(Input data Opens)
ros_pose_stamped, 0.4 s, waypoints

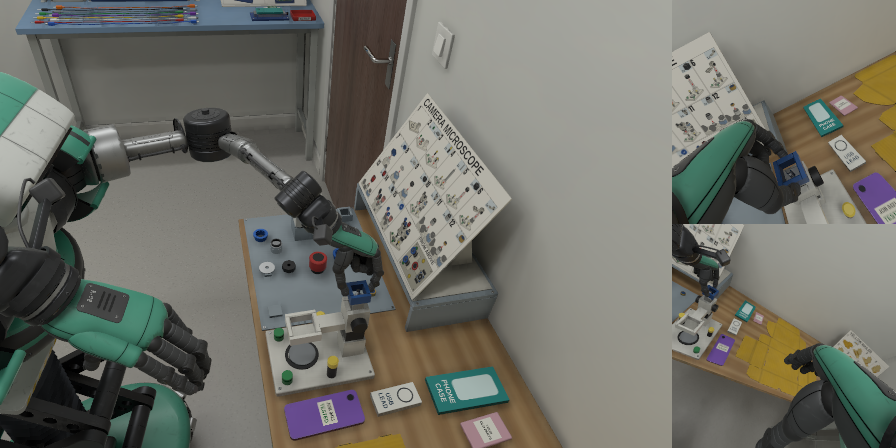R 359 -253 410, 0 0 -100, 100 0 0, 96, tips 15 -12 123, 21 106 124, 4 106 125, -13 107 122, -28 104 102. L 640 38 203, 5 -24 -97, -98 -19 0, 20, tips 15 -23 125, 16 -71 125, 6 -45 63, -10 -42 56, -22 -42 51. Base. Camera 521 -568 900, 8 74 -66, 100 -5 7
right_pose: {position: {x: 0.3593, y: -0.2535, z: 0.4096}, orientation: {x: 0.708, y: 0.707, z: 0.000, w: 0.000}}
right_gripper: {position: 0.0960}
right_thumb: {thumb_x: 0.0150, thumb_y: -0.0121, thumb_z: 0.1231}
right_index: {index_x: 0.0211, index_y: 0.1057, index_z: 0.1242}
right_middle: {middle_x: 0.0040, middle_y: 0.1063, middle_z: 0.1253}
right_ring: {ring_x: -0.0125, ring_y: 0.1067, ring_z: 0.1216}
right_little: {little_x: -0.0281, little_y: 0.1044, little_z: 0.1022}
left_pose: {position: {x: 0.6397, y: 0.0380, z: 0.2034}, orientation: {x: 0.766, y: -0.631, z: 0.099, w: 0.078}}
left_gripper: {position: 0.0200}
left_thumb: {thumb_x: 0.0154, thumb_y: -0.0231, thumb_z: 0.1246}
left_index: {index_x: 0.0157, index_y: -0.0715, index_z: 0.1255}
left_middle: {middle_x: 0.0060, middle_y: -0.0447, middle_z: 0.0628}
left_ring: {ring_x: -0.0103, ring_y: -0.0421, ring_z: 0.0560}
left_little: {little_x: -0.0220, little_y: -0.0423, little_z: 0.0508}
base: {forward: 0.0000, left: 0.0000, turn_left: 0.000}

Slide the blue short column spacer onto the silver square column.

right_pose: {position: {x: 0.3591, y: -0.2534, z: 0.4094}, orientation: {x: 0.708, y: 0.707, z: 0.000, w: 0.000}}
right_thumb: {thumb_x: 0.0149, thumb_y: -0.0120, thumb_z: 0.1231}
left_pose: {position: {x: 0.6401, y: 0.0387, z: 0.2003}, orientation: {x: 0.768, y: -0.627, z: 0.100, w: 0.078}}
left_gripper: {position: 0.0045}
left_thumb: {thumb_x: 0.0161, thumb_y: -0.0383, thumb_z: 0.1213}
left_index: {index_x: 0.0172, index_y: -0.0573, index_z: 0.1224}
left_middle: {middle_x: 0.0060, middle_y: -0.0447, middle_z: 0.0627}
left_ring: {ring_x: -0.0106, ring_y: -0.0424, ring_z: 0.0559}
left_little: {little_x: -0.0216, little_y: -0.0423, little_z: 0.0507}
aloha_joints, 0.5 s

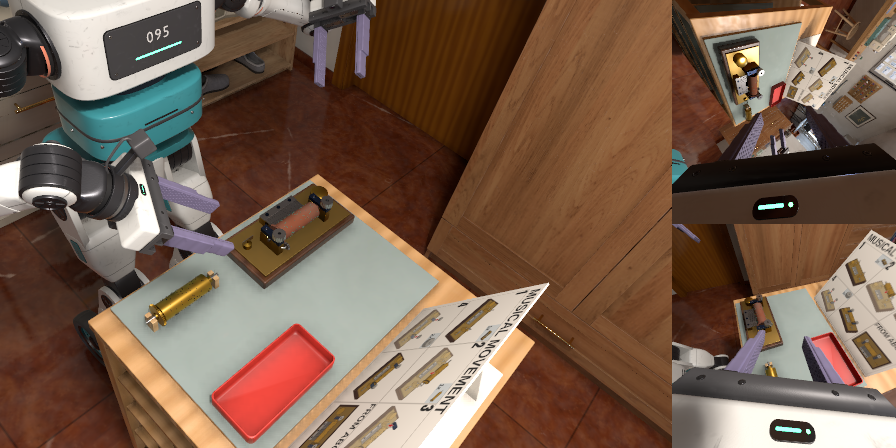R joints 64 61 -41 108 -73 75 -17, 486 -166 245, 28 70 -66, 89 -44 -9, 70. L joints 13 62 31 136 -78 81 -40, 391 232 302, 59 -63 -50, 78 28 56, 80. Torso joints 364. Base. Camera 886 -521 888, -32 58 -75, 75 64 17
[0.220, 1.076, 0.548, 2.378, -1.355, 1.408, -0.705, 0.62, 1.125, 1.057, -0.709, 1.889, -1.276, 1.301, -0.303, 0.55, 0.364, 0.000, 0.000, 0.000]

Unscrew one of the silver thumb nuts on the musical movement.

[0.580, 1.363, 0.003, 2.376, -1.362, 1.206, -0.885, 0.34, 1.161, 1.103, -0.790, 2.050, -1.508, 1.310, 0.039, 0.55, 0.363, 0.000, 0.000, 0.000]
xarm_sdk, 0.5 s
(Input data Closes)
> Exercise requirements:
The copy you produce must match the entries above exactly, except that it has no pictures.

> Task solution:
ros_pose_stamped, 0.4 s, waypoints

R 359 -253 410, 0 0 -100, 100 0 0, 96, tips 15 -12 123, 21 106 124, 4 106 125, -13 107 122, -28 104 102. L 640 38 203, 5 -24 -97, -98 -19 0, 20, tips 15 -23 125, 16 -71 125, 6 -45 63, -10 -42 56, -22 -42 51. Base. Camera 521 -568 900, 8 74 -66, 100 -5 7
right_pose: {position: {x: 0.3593, y: -0.2535, z: 0.4096}, orientation: {x: 0.708, y: 0.707, z: 0.000, w: 0.000}}
right_gripper: {position: 0.0960}
right_thumb: {thumb_x: 0.0150, thumb_y: -0.0121, thumb_z: 0.1231}
right_index: {index_x: 0.0211, index_y: 0.1057, index_z: 0.1242}
right_middle: {middle_x: 0.0040, middle_y: 0.1063, middle_z: 0.1253}
right_ring: {ring_x: -0.0125, ring_y: 0.1067, ring_z: 0.1216}
right_little: {little_x: -0.0281, little_y: 0.1044, little_z: 0.1022}
left_pose: {position: {x: 0.6397, y: 0.0380, z: 0.2034}, orientation: {x: 0.766, y: -0.631, z: 0.099, w: 0.078}}
left_gripper: {position: 0.0200}
left_thumb: {thumb_x: 0.0154, thumb_y: -0.0231, thumb_z: 0.1246}
left_index: {index_x: 0.0157, index_y: -0.0715, index_z: 0.1255}
left_middle: {middle_x: 0.0060, middle_y: -0.0447, middle_z: 0.0628}
left_ring: {ring_x: -0.0103, ring_y: -0.0421, ring_z: 0.0560}
left_little: {little_x: -0.0220, little_y: -0.0423, little_z: 0.0508}
base: {forward: 0.0000, left: 0.0000, turn_left: 0.000}

Slide the blue short column spacer onto the silver square column.

right_pose: {position: {x: 0.3591, y: -0.2534, z: 0.4094}, orientation: {x: 0.708, y: 0.707, z: 0.000, w: 0.000}}
right_thumb: {thumb_x: 0.0149, thumb_y: -0.0120, thumb_z: 0.1231}
left_pose: {position: {x: 0.6401, y: 0.0387, z: 0.2003}, orientation: {x: 0.768, y: -0.627, z: 0.100, w: 0.078}}
left_gripper: {position: 0.0045}
left_thumb: {thumb_x: 0.0161, thumb_y: -0.0383, thumb_z: 0.1213}
left_index: {index_x: 0.0172, index_y: -0.0573, index_z: 0.1224}
left_middle: {middle_x: 0.0060, middle_y: -0.0447, middle_z: 0.0627}
left_ring: {ring_x: -0.0106, ring_y: -0.0424, ring_z: 0.0559}
left_little: {little_x: -0.0216, little_y: -0.0423, little_z: 0.0507}
aloha_joints, 0.5 s

R joints 64 61 -41 108 -73 75 -17, 486 -166 245, 28 70 -66, 89 -44 -9, 70. L joints 13 62 31 136 -78 81 -40, 391 232 302, 59 -63 -50, 78 28 56, 80. Torso joints 364. Base. Camera 886 -521 888, -32 58 -75, 75 64 17
[0.220, 1.076, 0.548, 2.378, -1.355, 1.408, -0.705, 0.62, 1.125, 1.057, -0.709, 1.889, -1.276, 1.301, -0.303, 0.55, 0.364, 0.000, 0.000, 0.000]

Unscrew one of the silver thumb nuts on the musical movement.

[0.580, 1.363, 0.003, 2.376, -1.362, 1.206, -0.885, 0.34, 1.161, 1.103, -0.790, 2.050, -1.508, 1.310, 0.039, 0.55, 0.363, 0.000, 0.000, 0.000]
xarm_sdk, 0.5 s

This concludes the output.